Missionarischer Eifer ist im politischen Raum fraglos hinreichend vorhanden. ZEIT-Redakteur Jan Ross sprach vom „Tugendstaat“, der „nicht einfach Vorschriften (das tut jeder Staat)“ erlässt, „er will mit einem immer perfekteren Ensemble von steuernden Eingriffen seine Bürger moralischer, gesünder und umweltbewusster machen“ – und dies mit einer „besserwisserischen, gouvernantenhaften Tendenz“, die beunruhige.[6]

Ludwig Erhard würde es wohl ähnlich sehen und sekundieren, dass die Konsumenten niemanden brauchen, der ihnen ihre Entscheidungen abnimmt, wohl aber Unterstützung und Befähigung, um verantwortliche Konsumentscheidungen treffen zu können. In einer unübersichtlicher werdenden Welt kosten Freiheit und Mündigkeit mehr als vorher, deswegen darf man jedoch den Anspruch auf Freiheit und Mündigkeit nicht gänzlich aufgeben.
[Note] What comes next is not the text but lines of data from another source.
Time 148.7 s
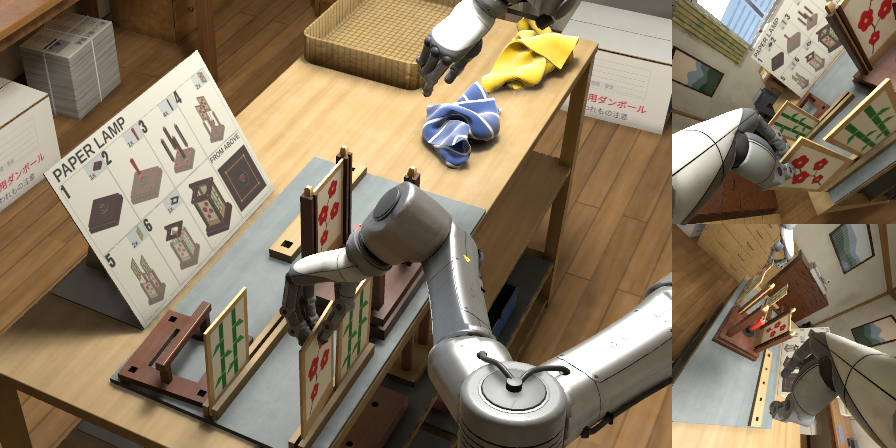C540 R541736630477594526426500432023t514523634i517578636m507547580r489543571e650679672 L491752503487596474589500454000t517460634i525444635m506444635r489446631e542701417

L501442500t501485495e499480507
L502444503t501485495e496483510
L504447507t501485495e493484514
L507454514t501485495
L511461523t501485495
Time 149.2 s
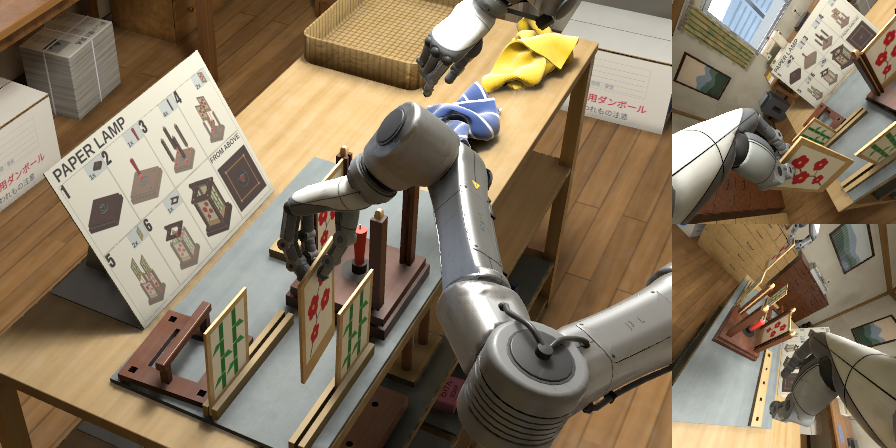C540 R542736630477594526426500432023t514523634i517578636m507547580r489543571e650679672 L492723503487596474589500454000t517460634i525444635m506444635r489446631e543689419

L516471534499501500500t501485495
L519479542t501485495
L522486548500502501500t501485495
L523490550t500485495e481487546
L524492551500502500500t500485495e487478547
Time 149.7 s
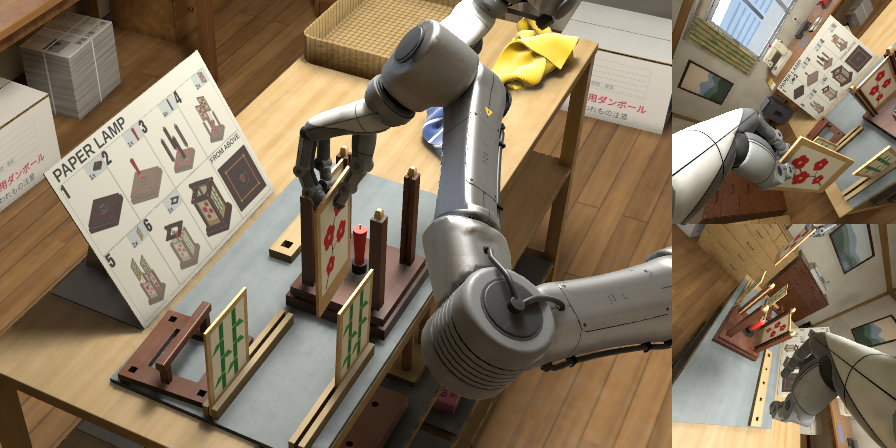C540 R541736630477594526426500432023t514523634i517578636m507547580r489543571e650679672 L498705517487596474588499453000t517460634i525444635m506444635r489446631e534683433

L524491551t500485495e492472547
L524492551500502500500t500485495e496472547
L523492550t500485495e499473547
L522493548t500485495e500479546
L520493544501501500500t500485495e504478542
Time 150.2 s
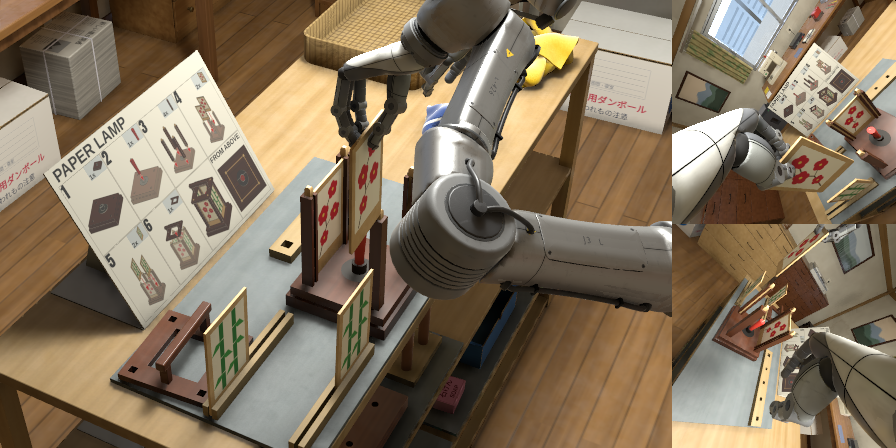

Die gute Ausstattung mit materiellen Gütern bleibt eine der Grundvoraussetzungen für ein gutes Leben, auf die eine weitsichtige, marktorientierte Wirtschaftspolitik hinwirken muss. Dem steht nicht entgegen, dass neu darüber nachgedacht werden sollte, in welchem Verhältnis Arbeit und Freizeit, materielle Güter und immaterielle Werte stehen. Ludwig Erhard hat das in einer vollkommen anderen historischen Situation bereits angeregt: „Wir werden sogar mit Sicherheit dahin gelangen, daß zu Recht die Frage gestellt wird, ob es noch immer richtig und nützlich ist, mehr Güter, mehr materiellen Wohlstand zu erzeugen, oder ob es nicht sinnvoller ist, unter Verzichtleistung auf diesen ‚Fortschritt‘ mehr Freizeit, mehr Besinnung, mehr Muße und mehr Erholung zu gewinnen. Hier ist dann aber nicht mehr nur der Wirtschaftsminister, sondern in gleicher Weise der Theologe, der Soziologe und der Politiker angesprochen.“[7] Im Kern ist dieser Gedanke in die Arbeit der 2009 eingerichteten Enquete-Kommission „Wachstum, Wohlstand, Lebensqualität – Wege zu nachhaltigem Wirtschaften und gesellschaftlichem Fortschritt in der Sozialen Marktwirtschaft“ eingegangen. Ihre Ergebnisse werden bis zum Ende der Legislaturperiode wissenschaftlich untersucht.[8]


David Gregosz, geboren 1983 in Leinefelde, Koordinator für Internationale Wirtschaftspolitik, Hauptabteilung Europäische und Internationale Zusammenarbeit, Konrad-Adenauer-Stiftung.

 

[1] Statistisches Bundesamt (2013): Pressemitteilung vom 15.03.2013 – 105/13.  www.destatis.de/DE/PresseService/Presse/Pressemitteilungen/2013/03/PD13_105_811pdf.pdf?__blob=publicationFile.
[2] Vergleiche Statistisches Bundesamt (2011): Datenreport 2011. Kapitel 6. Private Haushalte – Einkommen, Ausgaben, Ausstattung, Seite 137 ff.
[3] IW Köln (2010): Wohlstand in Deutschland. IW-Dossier Nr. 3 vom 3. Mai 2010, Seite 4.
[4] Birgit Weber (2010): Konsum in der sozialen Marktwirtschaft. In: Haushalt – Markt – Konsum. Informationen zur politischen Bildung. Nr. 308. 03/2010, Seite 46.
[5] Das betrifft insbesondere Menschen mit höheren Haushaltseinkommen (die erfahrungsgemäß mit höheren Bildungsabschlüssen einhergehen). Studien belegen, dass sie sich trotz ihrer vergleichsweise hohen Bildungsniveaus umweltschädlicher verhalten als Befragte mit niedrigerem Haushaltseinkommen. Die Bezieher niedrigerer Einkommen fahren zum Beispiel deutlich weniger mit dem Pkw, nutzen seltener privat oder geschäftlich das Flugzeug oder machen seltener Reisen zu entlegenen Zielen.
[6] Jan Ross, (2011): „Verschont uns!“, in: Zeit-Online, 31.05.2011: www.zeit.de/2011/22/Tugendstaat-Liberalismus.
[7] Ludwig Erhard (1957): Wohlstand für Alle, Düsseldorf, Seite 233.
[8] www.bundestag.de/bundestag/gremien/enquete/wachstum/index.jsp.